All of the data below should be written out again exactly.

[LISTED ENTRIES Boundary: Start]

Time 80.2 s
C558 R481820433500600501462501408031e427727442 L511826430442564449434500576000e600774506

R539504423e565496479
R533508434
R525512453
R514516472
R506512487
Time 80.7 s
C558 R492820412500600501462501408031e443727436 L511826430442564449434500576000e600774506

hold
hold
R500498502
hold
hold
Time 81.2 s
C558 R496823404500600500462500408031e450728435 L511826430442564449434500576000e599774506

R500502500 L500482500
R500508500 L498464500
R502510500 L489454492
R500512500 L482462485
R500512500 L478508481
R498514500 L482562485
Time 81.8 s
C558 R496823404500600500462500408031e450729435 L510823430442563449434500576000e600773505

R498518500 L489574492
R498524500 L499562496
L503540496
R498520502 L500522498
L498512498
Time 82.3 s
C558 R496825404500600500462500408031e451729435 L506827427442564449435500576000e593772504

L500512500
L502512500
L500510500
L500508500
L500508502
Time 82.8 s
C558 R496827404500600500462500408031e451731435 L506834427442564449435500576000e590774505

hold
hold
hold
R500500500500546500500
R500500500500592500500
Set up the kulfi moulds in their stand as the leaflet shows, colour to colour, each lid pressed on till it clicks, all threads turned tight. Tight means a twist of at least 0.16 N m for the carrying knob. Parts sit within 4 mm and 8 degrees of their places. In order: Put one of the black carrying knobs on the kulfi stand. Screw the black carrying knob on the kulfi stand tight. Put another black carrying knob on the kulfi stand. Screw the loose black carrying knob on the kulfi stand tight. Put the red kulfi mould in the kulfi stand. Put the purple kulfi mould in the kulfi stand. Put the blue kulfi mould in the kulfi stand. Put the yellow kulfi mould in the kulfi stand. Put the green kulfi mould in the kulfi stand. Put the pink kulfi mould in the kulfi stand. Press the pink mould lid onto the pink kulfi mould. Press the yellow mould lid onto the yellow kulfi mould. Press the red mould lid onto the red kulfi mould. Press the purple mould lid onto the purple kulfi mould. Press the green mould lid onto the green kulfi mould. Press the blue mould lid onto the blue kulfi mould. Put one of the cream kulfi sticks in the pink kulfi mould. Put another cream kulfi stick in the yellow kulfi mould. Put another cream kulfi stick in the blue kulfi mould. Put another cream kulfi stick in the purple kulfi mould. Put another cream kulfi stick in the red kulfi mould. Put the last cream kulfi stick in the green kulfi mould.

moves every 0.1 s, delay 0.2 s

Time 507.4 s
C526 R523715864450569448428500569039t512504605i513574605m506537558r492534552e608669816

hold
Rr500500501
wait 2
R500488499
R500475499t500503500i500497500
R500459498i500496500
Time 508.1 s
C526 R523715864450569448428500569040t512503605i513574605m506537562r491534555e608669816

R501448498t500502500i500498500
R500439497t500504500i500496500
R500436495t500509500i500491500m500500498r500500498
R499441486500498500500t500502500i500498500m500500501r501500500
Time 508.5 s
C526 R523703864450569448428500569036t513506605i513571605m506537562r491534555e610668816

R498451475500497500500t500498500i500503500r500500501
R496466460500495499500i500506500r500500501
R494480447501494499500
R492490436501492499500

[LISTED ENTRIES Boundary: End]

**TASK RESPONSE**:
Time 80.2 s
C558 R481820433500600501462501408031e427727442 L511826430442564449434500576000e600774506

R539504423e565496479
R533508434
R525512453
R514516472
R506512487
Time 80.7 s
C558 R492820412500600501462501408031e443727436 L511826430442564449434500576000e600774506

hold
hold
R500498502
hold
hold
Time 81.2 s
C558 R496823404500600500462500408031e450728435 L511826430442564449434500576000e599774506

R500502500 L500482500
R500508500 L498464500
R502510500 L489454492
R500512500 L482462485
R500512500 L478508481
R498514500 L482562485
Time 81.8 s
C558 R496823404500600500462500408031e450729435 L510823430442563449434500576000e600773505

R498518500 L489574492
R498524500 L499562496
L503540496
R498520502 L500522498
L498512498
Time 82.3 s
C558 R496825404500600500462500408031e451729435 L506827427442564449435500576000e593772504

L500512500
L502512500
L500510500
L500508500
L500508502
Time 82.8 s
C558 R496827404500600500462500408031e451731435 L506834427442564449435500576000e590774505

hold
hold
hold
R500500500500546500500
R500500500500592500500
Set up the kulfi moulds in their stand as the leaflet shows, colour to colour, each lid pressed on till it clicks, all threads turned tight. Tight means a twist of at least 0.16 N m for the carrying knob. Parts sit within 4 mm and 8 degrees of their places. In order: Put one of the black carrying knobs on the kulfi stand. Screw the black carrying knob on the kulfi stand tight. Put another black carrying knob on the kulfi stand. Screw the loose black carrying knob on the kulfi stand tight. Put the red kulfi mould in the kulfi stand. Put the purple kulfi mould in the kulfi stand. Put the blue kulfi mould in the kulfi stand. Put the yellow kulfi mould in the kulfi stand. Put the green kulfi mould in the kulfi stand. Put the pink kulfi mould in the kulfi stand. Press the pink mould lid onto the pink kulfi mould. Press the yellow mould lid onto the yellow kulfi mould. Press the red mould lid onto the red kulfi mould. Press the purple mould lid onto the purple kulfi mould. Press the green mould lid onto the green kulfi mould. Press the blue mould lid onto the blue kulfi mould. Put one of the cream kulfi sticks in the pink kulfi mould. Put another cream kulfi stick in the yellow kulfi mould. Put another cream kulfi stick in the blue kulfi mould. Put another cream kulfi stick in the purple kulfi mould. Put another cream kulfi stick in the red kulfi mould. Put the last cream kulfi stick in the green kulfi mould.

moves every 0.1 s, delay 0.2 s

Time 507.4 s
C526 R523715864450569448428500569039t512504605i513574605m506537558r492534552e608669816

hold
Rr500500501
wait 2
R500488499
R500475499t500503500i500497500
R500459498i500496500
Time 508.1 s
C526 R523715864450569448428500569040t512503605i513574605m506537562r491534555e608669816

R501448498t500502500i500498500
R500439497t500504500i500496500
R500436495t500509500i500491500m500500498r500500498
R499441486500498500500t500502500i500498500m500500501r501500500
Time 508.5 s
C526 R523703864450569448428500569036t513506605i513571605m506537562r491534555e610668816

R498451475500497500500t500498500i500503500r500500501
R496466460500495499500i500506500r500500501
R494480447501494499500
R492490436501492499500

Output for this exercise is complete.